Under the Declaration of Trust, the Managing Shareholder is entitled to receive, concurrently with the shareholders of the Trust other than the Managing Shareholder, 1% of all distributions from operations made by the Trust in a year until the shareholders have received distributions in that year equal to 14% per annum of their equity contribution. Thereafter, the Managing Shareholder is entitled to receive 20% of the distributions for the remainder of the year. The Managing Shareholder is entitled to receive 1% of the proceeds from dispositions of Trust property until the shareholders other than the Managing Shareholder, have received cumulative distributions equal to their original investment (“Payout”). After Payout, the Managing Shareholder is entitled to receive 20% of all remaining distributions of the Trust. There were no distributions made to the Managing Shareholder for the years ended December 31, 2009 and 2008. The Trust has not yet reached Payout and is not expected to do so.

Income is allocated to the Managing Shareholder until the profits so allocated equal distributions to the Managing Shareholder. Thereafter, income is allocated among the shareholders other than the Managing Shareholder in proportion to their ownership of Investor Shares. If the Trust has net losses for a fiscal period, the losses are allocated 99% to the shareholders other than the Managing Shareholder and 1% to the Managing Shareholder, subject to certain limitations as set forth in the Declaration of Trust. Amounts allocated to shareholders other than the Managing Shareholder are apportioned among them in proportion to their capital contributions.

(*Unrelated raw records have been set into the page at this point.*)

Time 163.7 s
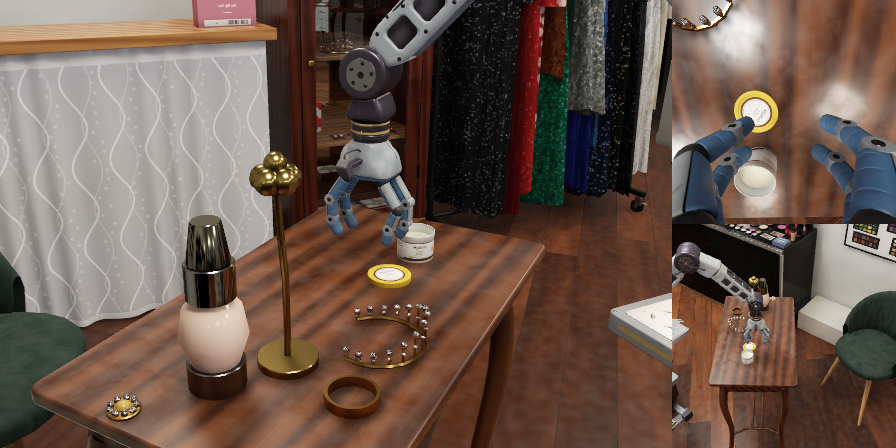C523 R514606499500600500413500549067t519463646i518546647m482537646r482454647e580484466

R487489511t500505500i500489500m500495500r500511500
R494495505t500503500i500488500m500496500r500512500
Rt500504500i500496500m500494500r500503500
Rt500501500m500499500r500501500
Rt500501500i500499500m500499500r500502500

Under the terms of the Declaration of Trust, if the Adjusted Capital Account (as defined in the Declaration of Trust) of a shareholder other than the Managing Shareholder would become negative using General Allocations (as defined in the Declaration of Trust), losses and expenses will be allocated to the Managing Shareholder. Should the Managing Shareholder’s Adjusted Capital Account become negative and items of income or gain occur, then such items of income or gain will be allocated entirely to the Managing Shareholder until such time as the Managing Shareholder’s Adjusted Capital Account becomes positive. This mechanism does not change the allocation of cash, as discussed above.
 
In accordance with the  Declaration of Trust, upon or prior to the first distribution by the Trust in liquidation, the Managing Shareholder is required to contribute to the capital of the Trust an amount equal to any deficit in the tax basis capital account of the Managing Shareholder calculated just prior to the date of such distribution. In March 2009, the Managing Shareholder contributed $152 to the Trust representing its negative tax basis capital account at December 31, 2008.

RRP owns 1.45 Investor Shares of the Trust. The Trust granted the Managing Shareholder a single Management Share representing the Managing Shareholder's management rights and rights to distributions of cash flow.
 
The Trust records short-term payables to and receivables from certain of its affiliates in the ordinary course of business. The amounts payable to and receivable from its affiliates, other than amounts relating to management fees, do not bear interest. As of December 31, 2009, the Trust had transferred $1,544 to the Managing Shareholder to fund an additional distribution to its shareholders. As of the date of this filing, the Trust has not made any additional distributions and the money was returned back to the Trust on January 13, 2010.

7.     SUBSEQUENT EVENT
 
Effective March 31, 2010, Monterey cancelled its ground lease, without penalty (see Note 5).